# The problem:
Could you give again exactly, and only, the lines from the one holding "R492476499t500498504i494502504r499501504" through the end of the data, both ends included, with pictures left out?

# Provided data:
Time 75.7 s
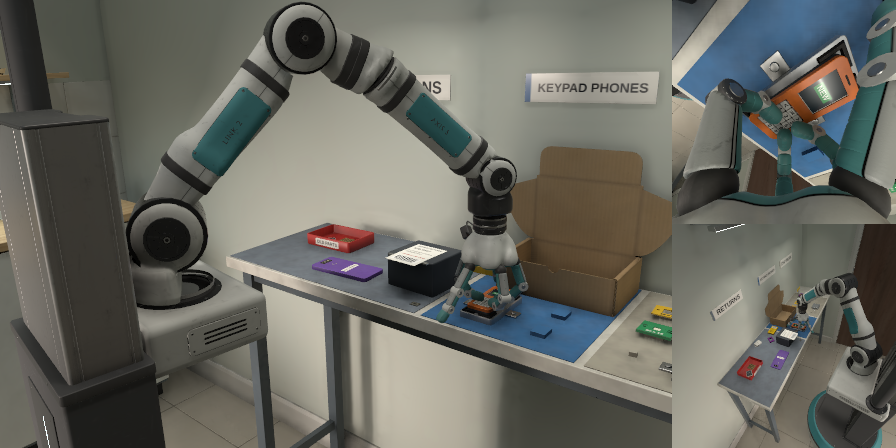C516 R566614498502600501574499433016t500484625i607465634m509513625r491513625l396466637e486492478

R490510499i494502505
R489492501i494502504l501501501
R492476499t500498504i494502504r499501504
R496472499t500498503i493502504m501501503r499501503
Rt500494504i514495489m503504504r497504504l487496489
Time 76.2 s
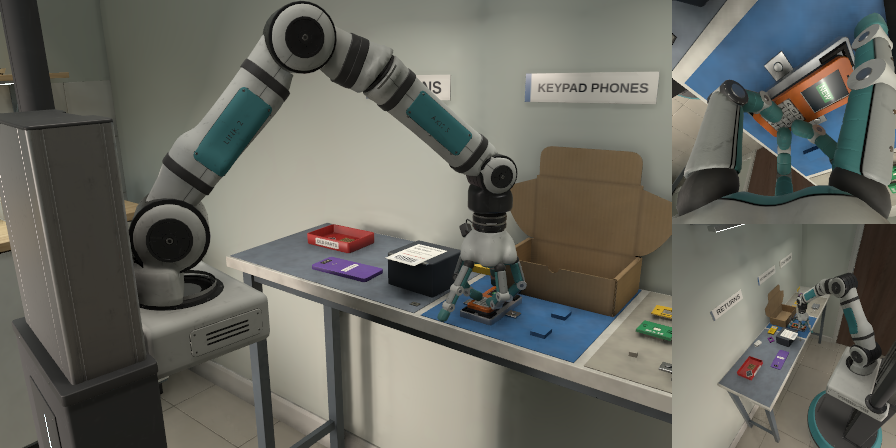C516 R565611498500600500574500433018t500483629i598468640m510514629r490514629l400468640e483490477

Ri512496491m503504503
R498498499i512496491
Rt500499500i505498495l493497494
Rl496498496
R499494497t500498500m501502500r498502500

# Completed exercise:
R492476499t500498504i494502504r499501504
R496472499t500498503i493502504m501501503r499501503
Rt500494504i514495489m503504504r497504504l487496489
Time 76.2 s
C516 R565611498500600500574500433018t500483629i598468640m510514629r490514629l400468640e483490477

Ri512496491m503504503
R498498499i512496491
Rt500499500i505498495l493497494
Rl496498496
R499494497t500498500m501502500r498502500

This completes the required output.